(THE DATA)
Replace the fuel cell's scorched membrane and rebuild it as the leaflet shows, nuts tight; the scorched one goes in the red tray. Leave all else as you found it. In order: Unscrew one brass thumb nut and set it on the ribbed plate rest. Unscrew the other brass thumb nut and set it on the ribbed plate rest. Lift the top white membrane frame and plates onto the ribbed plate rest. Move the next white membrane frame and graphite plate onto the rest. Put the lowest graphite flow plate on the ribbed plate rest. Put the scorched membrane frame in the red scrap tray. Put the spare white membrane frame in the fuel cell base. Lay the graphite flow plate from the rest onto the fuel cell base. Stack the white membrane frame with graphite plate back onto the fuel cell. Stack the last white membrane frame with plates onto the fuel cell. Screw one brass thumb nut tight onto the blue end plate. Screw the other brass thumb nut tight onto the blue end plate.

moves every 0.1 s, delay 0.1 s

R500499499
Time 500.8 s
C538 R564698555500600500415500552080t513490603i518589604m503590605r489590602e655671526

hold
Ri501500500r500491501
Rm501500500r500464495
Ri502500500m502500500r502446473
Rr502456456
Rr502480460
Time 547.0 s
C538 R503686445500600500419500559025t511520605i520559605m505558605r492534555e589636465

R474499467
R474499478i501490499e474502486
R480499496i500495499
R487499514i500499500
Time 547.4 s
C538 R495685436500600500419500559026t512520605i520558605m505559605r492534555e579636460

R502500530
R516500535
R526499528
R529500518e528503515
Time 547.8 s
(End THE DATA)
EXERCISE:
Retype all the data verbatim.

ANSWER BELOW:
Replace the fuel cell's scorched membrane and rebuild it as the leaflet shows, nuts tight; the scorched one goes in the red tray. Leave all else as you found it. In order: Unscrew one brass thumb nut and set it on the ribbed plate rest. Unscrew the other brass thumb nut and set it on the ribbed plate rest. Lift the top white membrane frame and plates onto the ribbed plate rest. Move the next white membrane frame and graphite plate onto the rest. Put the lowest graphite flow plate on the ribbed plate rest. Put the scorched membrane frame in the red scrap tray. Put the spare white membrane frame in the fuel cell base. Lay the graphite flow plate from the rest onto the fuel cell base. Stack the white membrane frame with graphite plate back onto the fuel cell. Stack the last white membrane frame with plates onto the fuel cell. Screw one brass thumb nut tight onto the blue end plate. Screw the other brass thumb nut tight onto the blue end plate.

moves every 0.1 s, delay 0.1 s

R500499499
Time 500.8 s
C538 R564698555500600500415500552080t513490603i518589604m503590605r489590602e655671526

hold
Ri501500500r500491501
Rm501500500r500464495
Ri502500500m502500500r502446473
Rr502456456
Rr502480460
Time 547.0 s
C538 R503686445500600500419500559025t511520605i520559605m505558605r492534555e589636465

R474499467
R474499478i501490499e474502486
R480499496i500495499
R487499514i500499500
Time 547.4 s
C538 R495685436500600500419500559026t512520605i520558605m505559605r492534555e579636460

R502500530
R516500535
R526499528
R529500518e528503515
Time 547.8 s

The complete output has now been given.